Cidadania e Respeito!

cidadaniaAs manifestações públicas de protesto desencadeadas pelo país afora, tendo como estopim os aumentos de tarifas de ônibus, continuam a desafiar os cientistas sociais.

Não me sinto capaz de partilhar desta análise, do ponto de vista das ciências sociais, porém, ao me deparar com a ausência de lideranças, a forma ordeira da maioria dos manifestantes e a violência da repressão, não posso deixar de expressar os meus sentimentos.

A mídia em geral tem sido unânime na avaliação de que os atos de vandalismo têm sido praticados de forma isolada, por pequenos grupos dissonantes daqueles que engrossam os atos de protesto.

Vejo unanimidade também na avaliação quanto ao despreparo das forças policiais para o enfrentamento de atos desta natureza, agindo de forma arbitrária e truculenta, com violência desmedida no início e em algumas intervenções e, em outras, se ausentando e se omitindo.

Vejo porém que estes atos de violência se somam às violentações a que todos são submetidos no cotidiano os quais, não obstante, conseguem se manifestar de forma ordeira e pacífica, remetendo-nos ao Satyagraha, ou ativismo com não violência, liderado por Gandhi na Índia, no século passado.

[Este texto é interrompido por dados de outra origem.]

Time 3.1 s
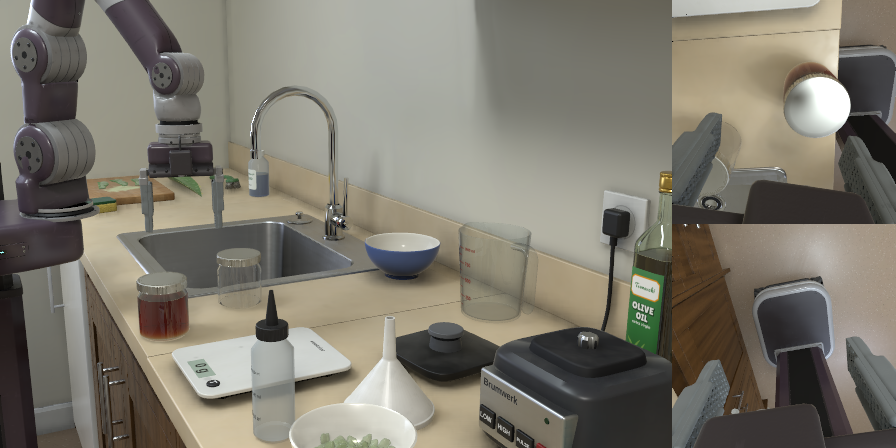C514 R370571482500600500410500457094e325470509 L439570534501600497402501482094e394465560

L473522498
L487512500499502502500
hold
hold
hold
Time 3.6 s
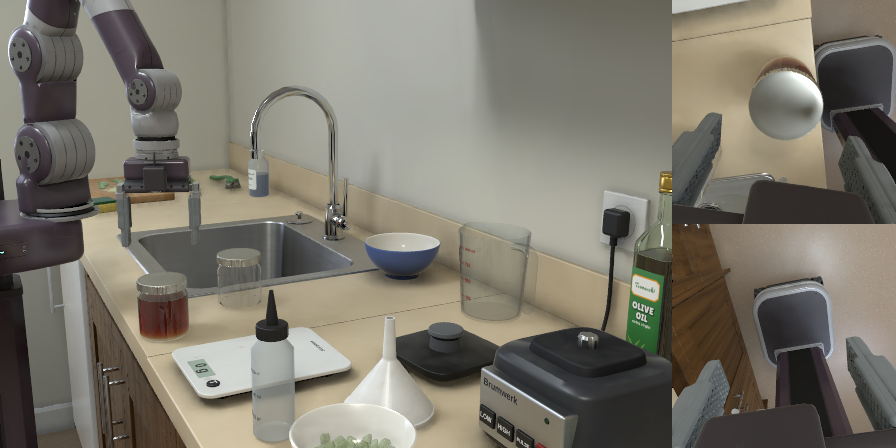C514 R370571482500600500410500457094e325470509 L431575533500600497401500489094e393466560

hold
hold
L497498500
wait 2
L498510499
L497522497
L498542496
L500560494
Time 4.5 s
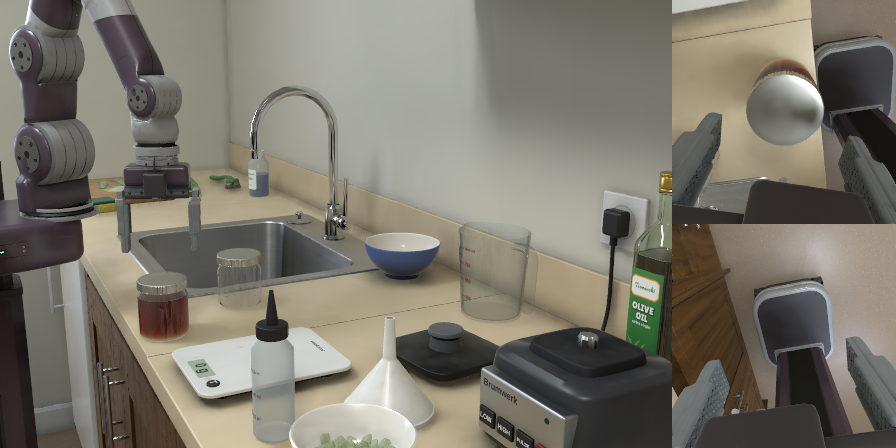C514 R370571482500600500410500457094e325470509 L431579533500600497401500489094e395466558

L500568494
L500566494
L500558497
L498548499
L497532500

Só para exemplificar, dentre as atitudes de violência praticadas por governantes, nos três poderes e em todas as esferas, cito:

  • Destinação de verbas para a construção de monumentais obras superfaturadas de estádios inúteis, em detrimento da construção e aparelhamento de instalações hospitalares e unidades de saúde;
  • Falta de transparência dos indicadores de custos de transportes públicos e de números de passageiros transportados, levando à suspeita de aumentos abusivos de tarifas;
  • Perpetuação de vários tipos de escravizadoras bolsas de auxílio, de forma a garantir um artificialismo cruel de extinção de miséria, em detrimento de um seguro e sustentável desenvolvimento educacional;
  • Os abusivos gastos de comitivas em viagens diplomáticas e desprezo pela Lei de transparência, em detrimento de investimentos imprescindíveis em moradias e infraestruturas públicas visando à dignidade da população;
  • Insistência na realização de conchavos políticos, em detrimento da elaboração de planos estratégicos sólidos, que permitam um desenvolvimento firme e sustentável;
  • Reiterado desrespeito às leis, ineficácia na apuração de crimes e morosidade da justiça, como no atual caso do Mensalão, levando ao descrédito do sistema judiciário.

Enfim, vejo razões de sobra para o crescente aumento da indignação popular evidenciada pelas pesquisas de opinião, mas, a par de toda esta indignação, confesso ver com orgulho demonstrações de que, de forma civilizada, os brasileiros sabem ser necessário assumir atitudes com vistas a mudar tal estado de coisas. E a primeira atitude de cidadania que me parece despontar é a de respeito, indo contra aquela nefasta ideia que talvez nos tenha levado a muitos anos de estagnação e atraso, a de ?levar vantagem em tudo?. Sim, RESPEITO é a palavra de ordem atual, respeito pelo próximo, pelos direitos, pelas leis, pela coisa pública, pela saúde, pela educação, pelos transportes, pelas moradias, enfim, respeito por si mesmo e pela vida!